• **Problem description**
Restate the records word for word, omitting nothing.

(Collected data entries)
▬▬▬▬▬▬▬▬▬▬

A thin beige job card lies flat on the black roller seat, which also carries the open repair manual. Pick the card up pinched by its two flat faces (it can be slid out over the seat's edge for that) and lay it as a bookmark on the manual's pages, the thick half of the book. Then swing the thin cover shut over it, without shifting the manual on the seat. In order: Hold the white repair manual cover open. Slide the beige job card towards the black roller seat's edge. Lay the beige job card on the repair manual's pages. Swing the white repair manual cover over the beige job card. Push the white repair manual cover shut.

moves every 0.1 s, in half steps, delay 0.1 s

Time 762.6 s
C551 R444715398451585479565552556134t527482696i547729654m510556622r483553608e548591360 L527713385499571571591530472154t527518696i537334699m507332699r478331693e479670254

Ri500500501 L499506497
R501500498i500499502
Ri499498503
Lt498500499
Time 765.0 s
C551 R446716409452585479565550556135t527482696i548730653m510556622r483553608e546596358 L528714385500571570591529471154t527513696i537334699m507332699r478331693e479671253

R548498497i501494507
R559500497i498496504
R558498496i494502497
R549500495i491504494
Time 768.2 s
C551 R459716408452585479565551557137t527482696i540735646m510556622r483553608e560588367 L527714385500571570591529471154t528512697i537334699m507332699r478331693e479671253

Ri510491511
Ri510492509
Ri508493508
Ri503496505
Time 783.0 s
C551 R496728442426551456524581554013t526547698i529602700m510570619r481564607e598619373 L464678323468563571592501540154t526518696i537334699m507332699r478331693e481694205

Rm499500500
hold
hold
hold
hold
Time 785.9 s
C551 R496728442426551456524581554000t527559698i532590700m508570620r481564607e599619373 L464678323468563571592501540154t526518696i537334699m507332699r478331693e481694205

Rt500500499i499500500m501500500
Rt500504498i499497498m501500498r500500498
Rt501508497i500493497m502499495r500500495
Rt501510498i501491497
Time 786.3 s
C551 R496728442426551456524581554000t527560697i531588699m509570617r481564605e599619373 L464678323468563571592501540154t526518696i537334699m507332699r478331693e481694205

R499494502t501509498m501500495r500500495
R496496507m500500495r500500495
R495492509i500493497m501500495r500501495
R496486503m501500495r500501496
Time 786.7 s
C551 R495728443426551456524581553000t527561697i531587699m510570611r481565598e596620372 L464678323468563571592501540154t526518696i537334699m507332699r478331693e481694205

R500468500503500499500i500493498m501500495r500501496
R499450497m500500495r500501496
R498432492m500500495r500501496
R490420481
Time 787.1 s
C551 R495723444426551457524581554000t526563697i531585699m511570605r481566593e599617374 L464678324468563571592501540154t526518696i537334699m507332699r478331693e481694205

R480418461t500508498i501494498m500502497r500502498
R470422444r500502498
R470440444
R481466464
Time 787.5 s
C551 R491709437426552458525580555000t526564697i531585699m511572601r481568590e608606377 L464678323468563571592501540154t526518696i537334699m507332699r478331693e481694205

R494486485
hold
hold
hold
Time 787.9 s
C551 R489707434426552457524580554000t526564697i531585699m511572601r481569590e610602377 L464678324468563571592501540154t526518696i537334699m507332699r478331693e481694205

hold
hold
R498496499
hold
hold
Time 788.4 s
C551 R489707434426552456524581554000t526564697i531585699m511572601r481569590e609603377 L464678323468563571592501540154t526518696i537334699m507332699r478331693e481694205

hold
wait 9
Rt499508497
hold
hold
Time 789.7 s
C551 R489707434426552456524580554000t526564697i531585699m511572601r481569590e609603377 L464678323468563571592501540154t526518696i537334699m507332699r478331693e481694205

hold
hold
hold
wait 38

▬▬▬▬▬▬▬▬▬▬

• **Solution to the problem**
A thin beige job card lies flat on the black roller seat, which also carries the open repair manual. Pick the card up pinched by its two flat faces (it can be slid out over the seat's edge for that) and lay it as a bookmark on the manual's pages, the thick half of the book. Then swing the thin cover shut over it, without shifting the manual on the seat. In order: Hold the white repair manual cover open. Slide the beige job card towards the black roller seat's edge. Lay the beige job card on the repair manual's pages. Swing the white repair manual cover over the beige job card. Push the white repair manual cover shut.

moves every 0.1 s, in half steps, delay 0.1 s

Time 762.6 s
C551 R444715398451585479565552556134t527482696i547729654m510556622r483553608e548591360 L527713385499571571591530472154t527518696i537334699m507332699r478331693e479670254

Ri500500501 L499506497
R501500498i500499502
Ri499498503
Lt498500499
Time 765.0 s
C551 R446716409452585479565550556135t527482696i548730653m510556622r483553608e546596358 L528714385500571570591529471154t527513696i537334699m507332699r478331693e479671253

R548498497i501494507
R559500497i498496504
R558498496i494502497
R549500495i491504494
Time 768.2 s
C551 R459716408452585479565551557137t527482696i540735646m510556622r483553608e560588367 L527714385500571570591529471154t528512697i537334699m507332699r478331693e479671253

Ri510491511
Ri510492509
Ri508493508
Ri503496505
Time 783.0 s
C551 R496728442426551456524581554013t526547698i529602700m510570619r481564607e598619373 L464678323468563571592501540154t526518696i537334699m507332699r478331693e481694205

Rm499500500
hold
hold
hold
hold
Time 785.9 s
C551 R496728442426551456524581554000t527559698i532590700m508570620r481564607e599619373 L464678323468563571592501540154t526518696i537334699m507332699r478331693e481694205

Rt500500499i499500500m501500500
Rt500504498i499497498m501500498r500500498
Rt501508497i500493497m502499495r500500495
Rt501510498i501491497
Time 786.3 s
C551 R496728442426551456524581554000t527560697i531588699m509570617r481564605e599619373 L464678323468563571592501540154t526518696i537334699m507332699r478331693e481694205

R499494502t501509498m501500495r500500495
R496496507m500500495r500500495
R495492509i500493497m501500495r500501495
R496486503m501500495r500501496
Time 786.7 s
C551 R495728443426551456524581553000t527561697i531587699m510570611r481565598e596620372 L464678323468563571592501540154t526518696i537334699m507332699r478331693e481694205

R500468500503500499500i500493498m501500495r500501496
R499450497m500500495r500501496
R498432492m500500495r500501496
R490420481
Time 787.1 s
C551 R495723444426551457524581554000t526563697i531585699m511570605r481566593e599617374 L464678324468563571592501540154t526518696i537334699m507332699r478331693e481694205

R480418461t500508498i501494498m500502497r500502498
R470422444r500502498
R470440444
R481466464
Time 787.5 s
C551 R491709437426552458525580555000t526564697i531585699m511572601r481568590e608606377 L464678323468563571592501540154t526518696i537334699m507332699r478331693e481694205

R494486485
hold
hold
hold
Time 787.9 s
C551 R489707434426552457524580554000t526564697i531585699m511572601r481569590e610602377 L464678324468563571592501540154t526518696i537334699m507332699r478331693e481694205

hold
hold
R498496499
hold
hold
Time 788.4 s
C551 R489707434426552456524581554000t526564697i531585699m511572601r481569590e609603377 L464678323468563571592501540154t526518696i537334699m507332699r478331693e481694205

hold
wait 9
Rt499508497
hold
hold
Time 789.7 s
C551 R489707434426552456524580554000t526564697i531585699m511572601r481569590e609603377 L464678323468563571592501540154t526518696i537334699m507332699r478331693e481694205

hold
hold
hold
wait 38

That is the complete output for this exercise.